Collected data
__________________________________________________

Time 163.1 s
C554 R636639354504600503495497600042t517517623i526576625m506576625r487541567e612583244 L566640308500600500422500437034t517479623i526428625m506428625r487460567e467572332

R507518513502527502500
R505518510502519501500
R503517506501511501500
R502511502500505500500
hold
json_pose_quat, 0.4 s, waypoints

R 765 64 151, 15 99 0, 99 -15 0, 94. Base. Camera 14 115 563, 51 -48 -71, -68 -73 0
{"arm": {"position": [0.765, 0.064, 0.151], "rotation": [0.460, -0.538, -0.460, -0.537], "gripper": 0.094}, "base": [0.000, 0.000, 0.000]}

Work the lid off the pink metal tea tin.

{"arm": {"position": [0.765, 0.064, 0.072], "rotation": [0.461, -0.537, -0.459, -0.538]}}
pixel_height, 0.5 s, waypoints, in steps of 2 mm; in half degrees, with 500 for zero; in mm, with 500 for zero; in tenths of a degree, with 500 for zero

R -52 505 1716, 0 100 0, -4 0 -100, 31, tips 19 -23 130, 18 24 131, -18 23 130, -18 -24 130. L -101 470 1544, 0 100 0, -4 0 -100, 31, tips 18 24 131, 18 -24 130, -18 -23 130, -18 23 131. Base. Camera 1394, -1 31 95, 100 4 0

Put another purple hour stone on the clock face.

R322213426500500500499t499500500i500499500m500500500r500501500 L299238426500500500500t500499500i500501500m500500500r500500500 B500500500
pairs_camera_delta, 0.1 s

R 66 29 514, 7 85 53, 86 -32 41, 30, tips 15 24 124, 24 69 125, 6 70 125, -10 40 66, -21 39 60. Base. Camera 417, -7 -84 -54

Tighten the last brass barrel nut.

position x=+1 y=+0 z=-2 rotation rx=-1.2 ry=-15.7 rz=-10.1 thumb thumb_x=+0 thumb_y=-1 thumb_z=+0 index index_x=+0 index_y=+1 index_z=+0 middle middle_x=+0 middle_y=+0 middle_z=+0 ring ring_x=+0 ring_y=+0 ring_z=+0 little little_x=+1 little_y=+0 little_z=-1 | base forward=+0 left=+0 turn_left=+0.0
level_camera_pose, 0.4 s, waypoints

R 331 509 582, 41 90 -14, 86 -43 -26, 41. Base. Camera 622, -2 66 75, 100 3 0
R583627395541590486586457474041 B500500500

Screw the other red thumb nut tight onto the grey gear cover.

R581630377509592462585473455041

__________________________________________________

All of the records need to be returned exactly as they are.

Time 163.1 s
C554 R636639354504600503495497600042t517517623i526576625m506576625r487541567e612583244 L566640308500600500422500437034t517479623i526428625m506428625r487460567e467572332

R507518513502527502500
R505518510502519501500
R503517506501511501500
R502511502500505500500
hold
json_pose_quat, 0.4 s, waypoints

R 765 64 151, 15 99 0, 99 -15 0, 94. Base. Camera 14 115 563, 51 -48 -71, -68 -73 0
{"arm": {"position": [0.765, 0.064, 0.151], "rotation": [0.460, -0.538, -0.460, -0.537], "gripper": 0.094}, "base": [0.000, 0.000, 0.000]}

Work the lid off the pink metal tea tin.

{"arm": {"position": [0.765, 0.064, 0.072], "rotation": [0.461, -0.537, -0.459, -0.538]}}
pixel_height, 0.5 s, waypoints, in steps of 2 mm; in half degrees, with 500 for zero; in mm, with 500 for zero; in tenths of a degree, with 500 for zero

R -52 505 1716, 0 100 0, -4 0 -100, 31, tips 19 -23 130, 18 24 131, -18 23 130, -18 -24 130. L -101 470 1544, 0 100 0, -4 0 -100, 31, tips 18 24 131, 18 -24 130, -18 -23 130, -18 23 131. Base. Camera 1394, -1 31 95, 100 4 0

Put another purple hour stone on the clock face.

R322213426500500500499t499500500i500499500m500500500r500501500 L299238426500500500500t500499500i500501500m500500500r500500500 B500500500
pairs_camera_delta, 0.1 s

R 66 29 514, 7 85 53, 86 -32 41, 30, tips 15 24 124, 24 69 125, 6 70 125, -10 40 66, -21 39 60. Base. Camera 417, -7 -84 -54

Tighten the last brass barrel nut.

position x=+1 y=+0 z=-2 rotation rx=-1.2 ry=-15.7 rz=-10.1 thumb thumb_x=+0 thumb_y=-1 thumb_z=+0 index index_x=+0 index_y=+1 index_z=+0 middle middle_x=+0 middle_y=+0 middle_z=+0 ring ring_x=+0 ring_y=+0 ring_z=+0 little little_x=+1 little_y=+0 little_z=-1 | base forward=+0 left=+0 turn_left=+0.0
level_camera_pose, 0.4 s, waypoints

R 331 509 582, 41 90 -14, 86 -43 -26, 41. Base. Camera 622, -2 66 75, 100 3 0
R583627395541590486586457474041 B500500500

Screw the other red thumb nut tight onto the grey gear cover.

R581630377509592462585473455041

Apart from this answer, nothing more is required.